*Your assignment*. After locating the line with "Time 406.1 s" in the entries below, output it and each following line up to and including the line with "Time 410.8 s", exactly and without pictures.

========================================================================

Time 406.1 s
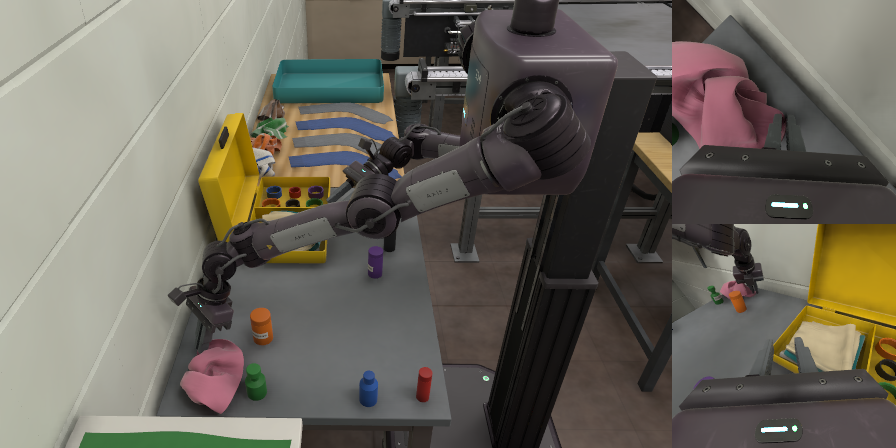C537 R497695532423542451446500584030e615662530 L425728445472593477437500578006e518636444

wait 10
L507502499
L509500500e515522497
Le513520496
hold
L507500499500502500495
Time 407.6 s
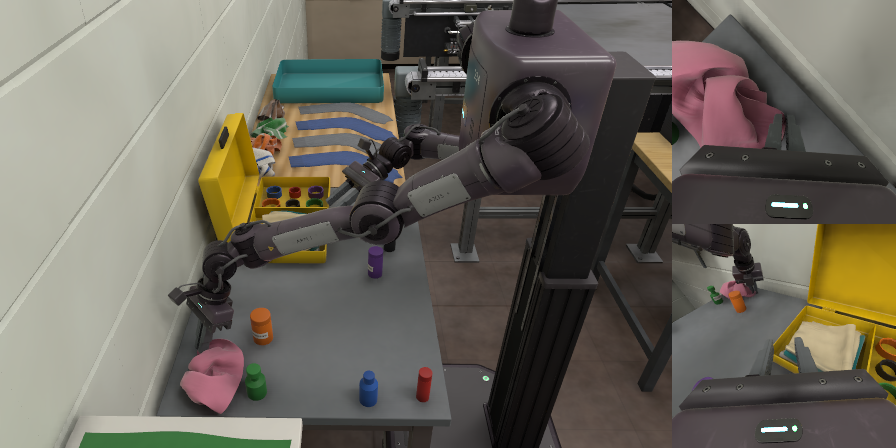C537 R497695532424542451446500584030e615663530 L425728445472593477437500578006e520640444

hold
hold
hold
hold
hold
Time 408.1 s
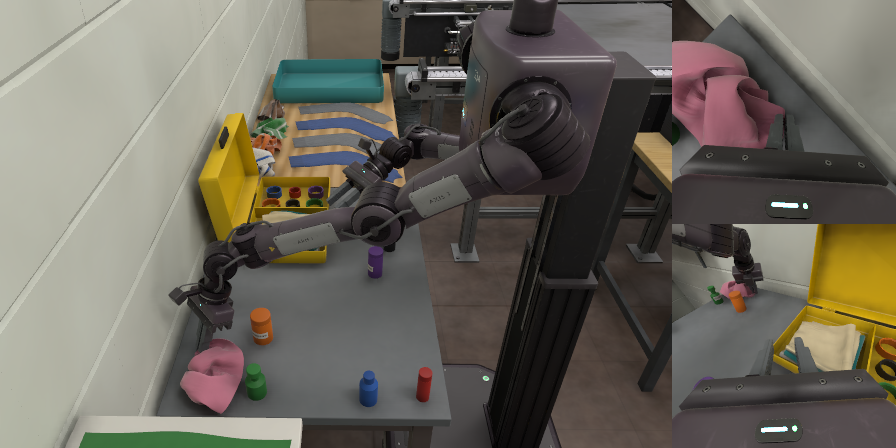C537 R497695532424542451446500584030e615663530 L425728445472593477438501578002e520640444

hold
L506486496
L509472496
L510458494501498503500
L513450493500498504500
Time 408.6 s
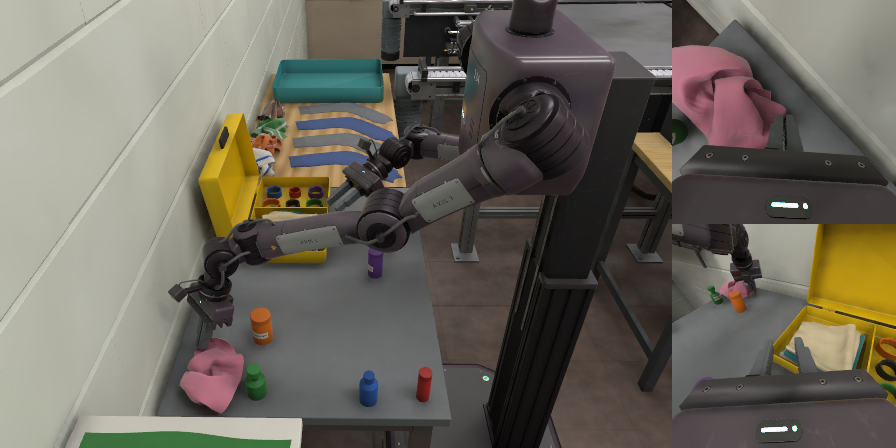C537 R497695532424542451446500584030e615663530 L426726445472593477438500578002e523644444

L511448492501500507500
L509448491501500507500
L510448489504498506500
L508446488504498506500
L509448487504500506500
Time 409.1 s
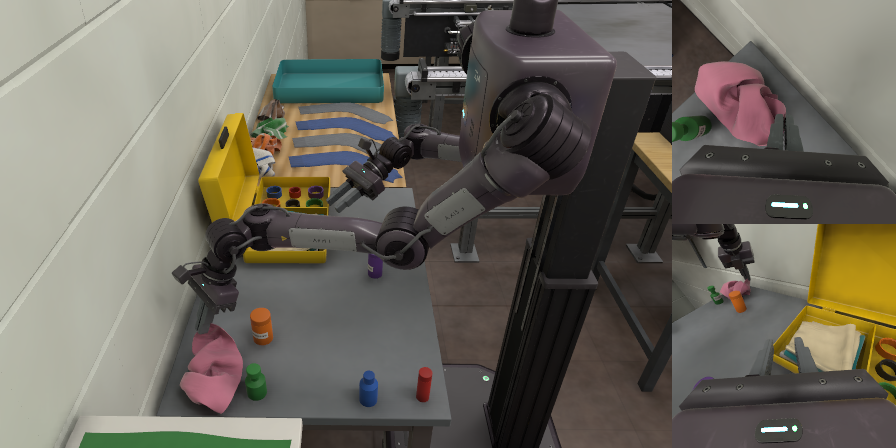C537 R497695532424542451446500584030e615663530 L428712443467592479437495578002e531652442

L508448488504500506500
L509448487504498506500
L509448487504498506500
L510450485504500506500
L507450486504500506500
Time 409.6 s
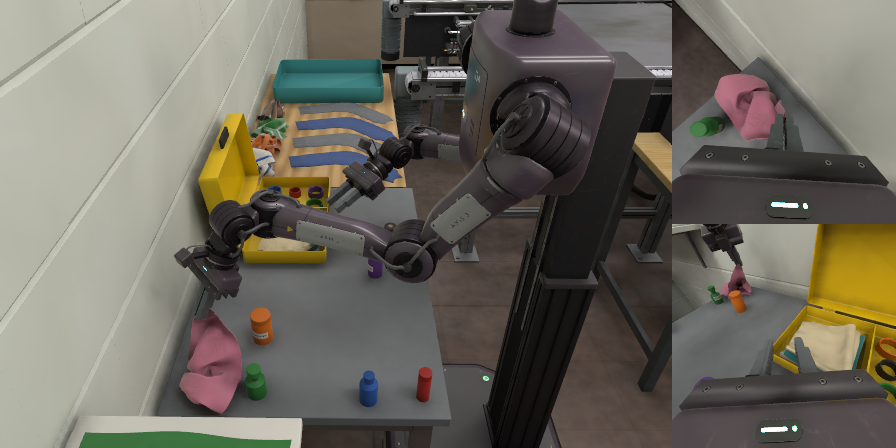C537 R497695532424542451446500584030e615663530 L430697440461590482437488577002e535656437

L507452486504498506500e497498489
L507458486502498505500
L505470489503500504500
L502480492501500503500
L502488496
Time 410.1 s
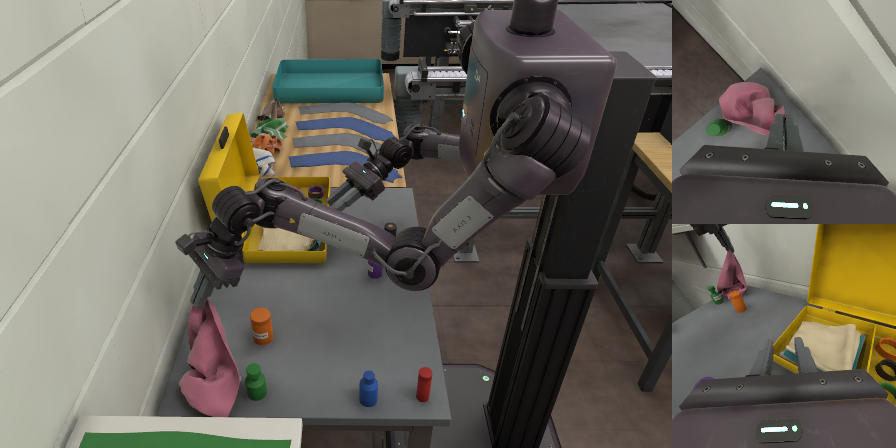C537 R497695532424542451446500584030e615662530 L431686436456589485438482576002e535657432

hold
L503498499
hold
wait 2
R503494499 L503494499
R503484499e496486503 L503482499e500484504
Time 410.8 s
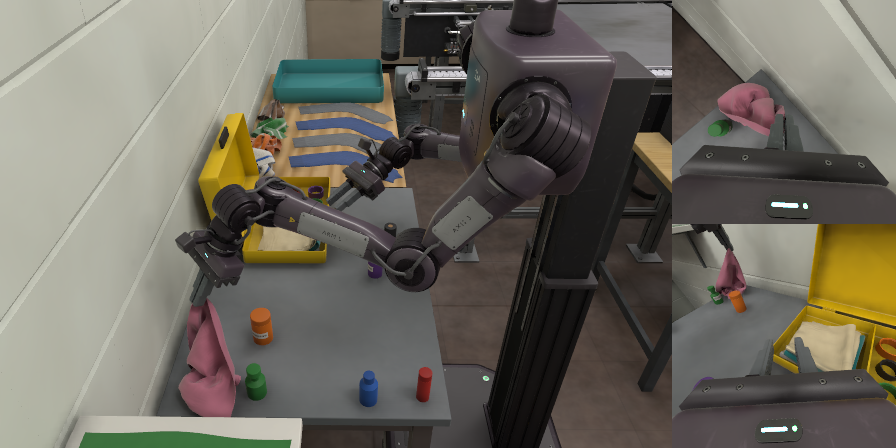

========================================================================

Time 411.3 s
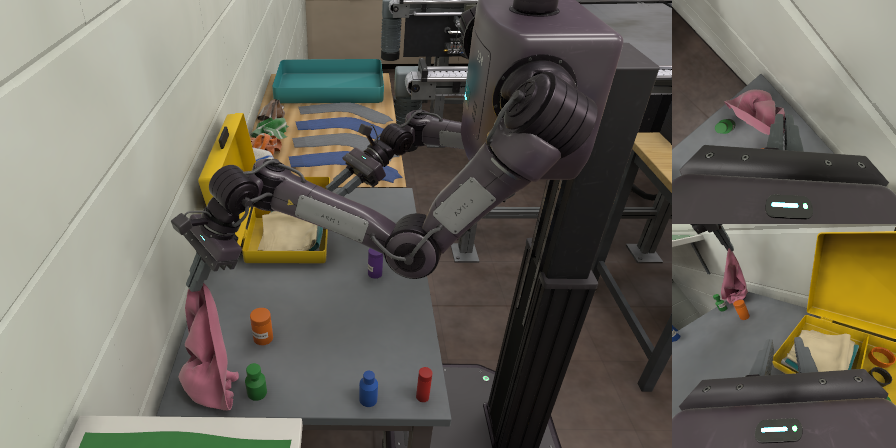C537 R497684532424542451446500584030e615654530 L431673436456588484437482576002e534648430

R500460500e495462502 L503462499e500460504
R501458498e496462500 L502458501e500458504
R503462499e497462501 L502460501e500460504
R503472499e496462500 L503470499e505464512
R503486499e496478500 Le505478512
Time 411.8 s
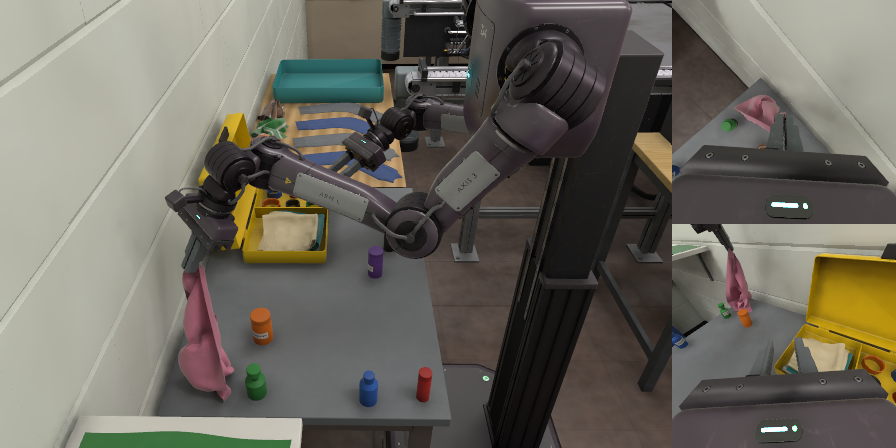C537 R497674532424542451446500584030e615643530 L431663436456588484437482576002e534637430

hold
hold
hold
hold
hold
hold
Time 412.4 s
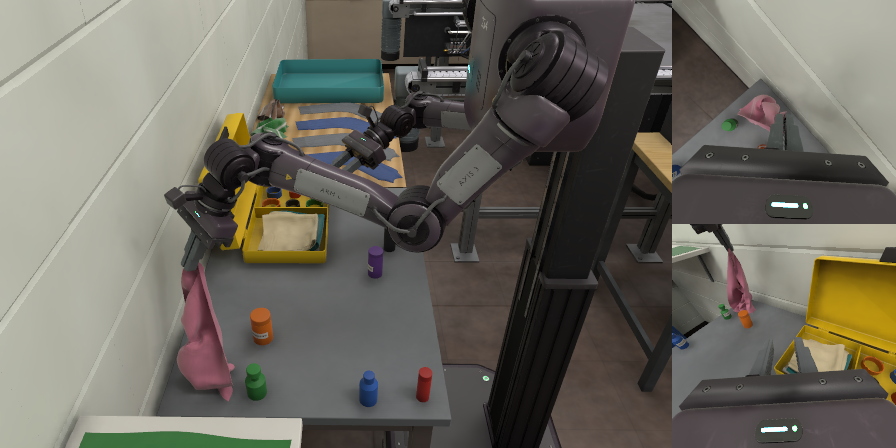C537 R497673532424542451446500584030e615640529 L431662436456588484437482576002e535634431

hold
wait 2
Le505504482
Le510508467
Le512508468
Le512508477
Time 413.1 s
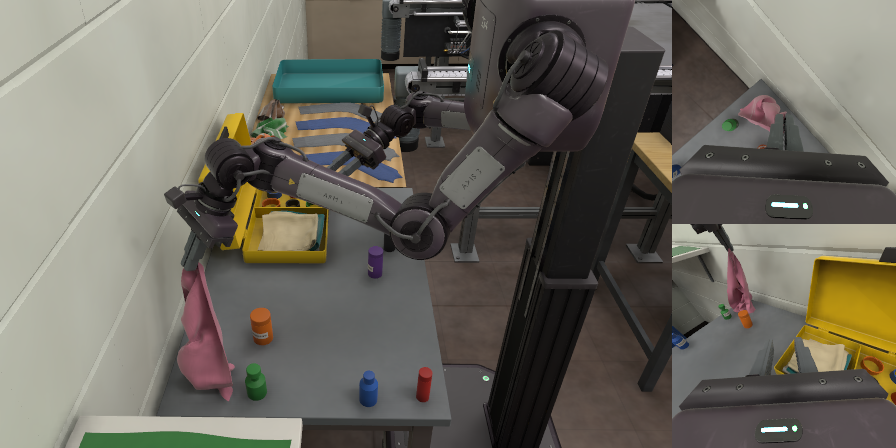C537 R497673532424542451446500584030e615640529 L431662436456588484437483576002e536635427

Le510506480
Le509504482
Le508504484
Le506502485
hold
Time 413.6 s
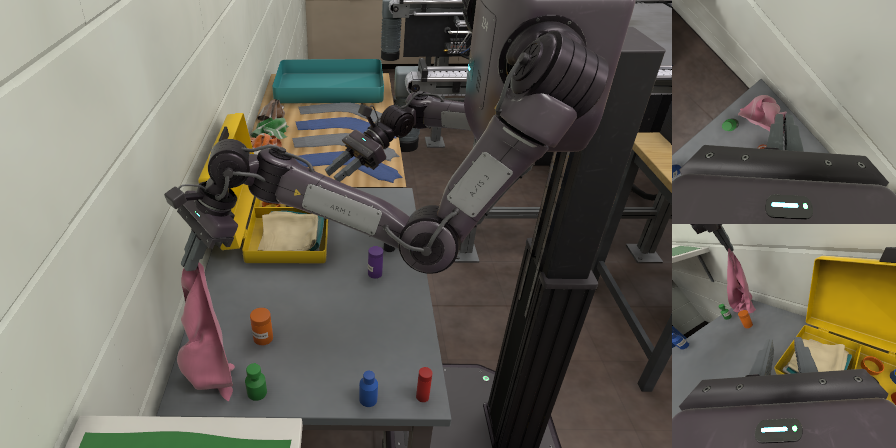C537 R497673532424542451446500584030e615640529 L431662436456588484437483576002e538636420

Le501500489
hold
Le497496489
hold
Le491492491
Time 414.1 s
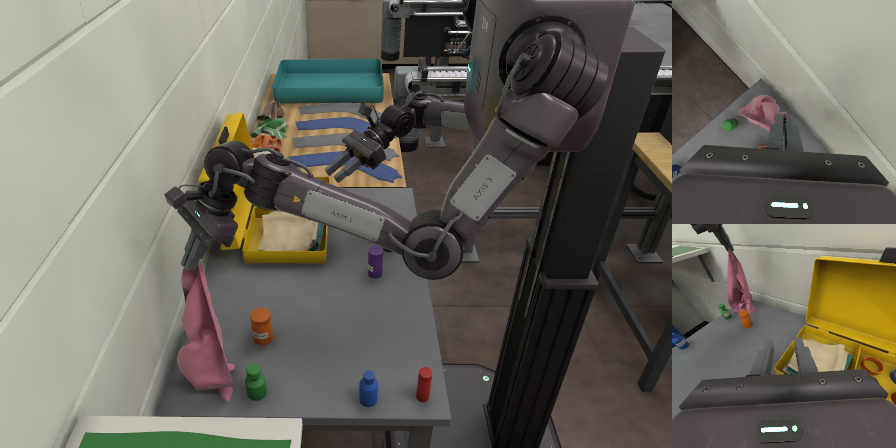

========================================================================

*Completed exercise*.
Time 406.1 s
C537 R497695532423542451446500584030e615662530 L425728445472593477437500578006e518636444

wait 10
L507502499
L509500500e515522497
Le513520496
hold
L507500499500502500495
Time 407.6 s
C537 R497695532424542451446500584030e615663530 L425728445472593477437500578006e520640444

hold
hold
hold
hold
hold
Time 408.1 s
C537 R497695532424542451446500584030e615663530 L425728445472593477438501578002e520640444

hold
L506486496
L509472496
L510458494501498503500
L513450493500498504500
Time 408.6 s
C537 R497695532424542451446500584030e615663530 L426726445472593477438500578002e523644444

L511448492501500507500
L509448491501500507500
L510448489504498506500
L508446488504498506500
L509448487504500506500
Time 409.1 s
C537 R497695532424542451446500584030e615663530 L428712443467592479437495578002e531652442

L508448488504500506500
L509448487504498506500
L509448487504498506500
L510450485504500506500
L507450486504500506500
Time 409.6 s
C537 R497695532424542451446500584030e615663530 L430697440461590482437488577002e535656437

L507452486504498506500e497498489
L507458486502498505500
L505470489503500504500
L502480492501500503500
L502488496
Time 410.1 s
C537 R497695532424542451446500584030e615662530 L431686436456589485438482576002e535657432

hold
L503498499
hold
wait 2
R503494499 L503494499
R503484499e496486503 L503482499e500484504
Time 410.8 s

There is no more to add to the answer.